IRS Steps Up ACA Compliance Enforcement

The current administration doesn’t have a glowing opinion about the Affordable Care Act (ACA) mandate, but that doesn’t mean it won’t pursue revenue where it can. The IRS is stepping up enforcement of ACA provisions for large employers, and the penalties can reach millions of dollars.

Applicable large employers (ALEs) are subject to the employer shared responsibility (ESR) and the employer information reporting provisions of the Affordable Care Act. ALEs are those who had at least 50 full-time employees, including full-time equivalent employees, on average during the prior calendar year. In this instance, full-time employees are those who average at least 30 hours of service per week during the calendar month or at least 130 hours of service during the calendar month. Not sure your business qualifies as an ALE? Follow these calculations and tips offered by the IRS.

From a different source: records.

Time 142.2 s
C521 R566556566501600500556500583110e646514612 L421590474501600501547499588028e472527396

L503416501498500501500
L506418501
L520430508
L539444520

As SHRM points out, small employers with fewer than 50 full-time employees are exempt from most ACA reporting requirements, but not all. They still need to submit the correct forms. Self-insured small employers must complete and file Forms 1095-B and 1094-B and provide full-time employees with a copy of Form 1095-B. They’re also required to file Forms 1095-C and 1094-C if they’re members of a controlled or affiliated service group with at least 50 full-time employees total.

According to John Sobraske, senior product manager for insurance services at Paychex, the IRS has been following up with non-filers and inaccurate/incomplete filers who began receiving notifications at the end of 2017. These notifications are coming in the form of IRS Letter 226-J. Many of the letters come as a result of simple typos or errors. The biggest mistake of all, though, is to ignore the warning. The letter fully explains the steps to take if you agree or disagree with what the IRS lays out. It’s important to respond by submitting Form 14764 whether you agree with the assessment or not.

According to the IRS:

  • If you disagree with the proposed ESRP liability, you must provide a full explanation of your disagreement and/or indicate changes needed on Form 14765 (PTC Listing). Return all documents as instructed in the letter by the response date.
  • If you agree with the proposed ESRP liability, follow the instructions to sign the response form and return with full payment in the envelope provided.

Once you respond, the IRS may follow up with one of five different versions of its Letter 227. Take a look at ACA Times’ tongue-in-cheek look at each of these responses, which they list in order of what they consider best-to-worst-case scenarios.

If you’re worried about compliance during the recent 2019 tax year, there’s good news. The IRS has extended the due date for furnishing employees with required ACA information to March 2, 2020, and offers another year of relief for employers who show that they made good-faith efforts to comply with ACA rules. SHRM provides an overview of these extensions. Once again, though, ignoring deadlines and IRS letters can sabotage any chance you have to take advantage of these opportunities. Also, note that ACA filing requirements can be even stricter if you employ workers in certain states and jurisdictions like California with separate mandates in place.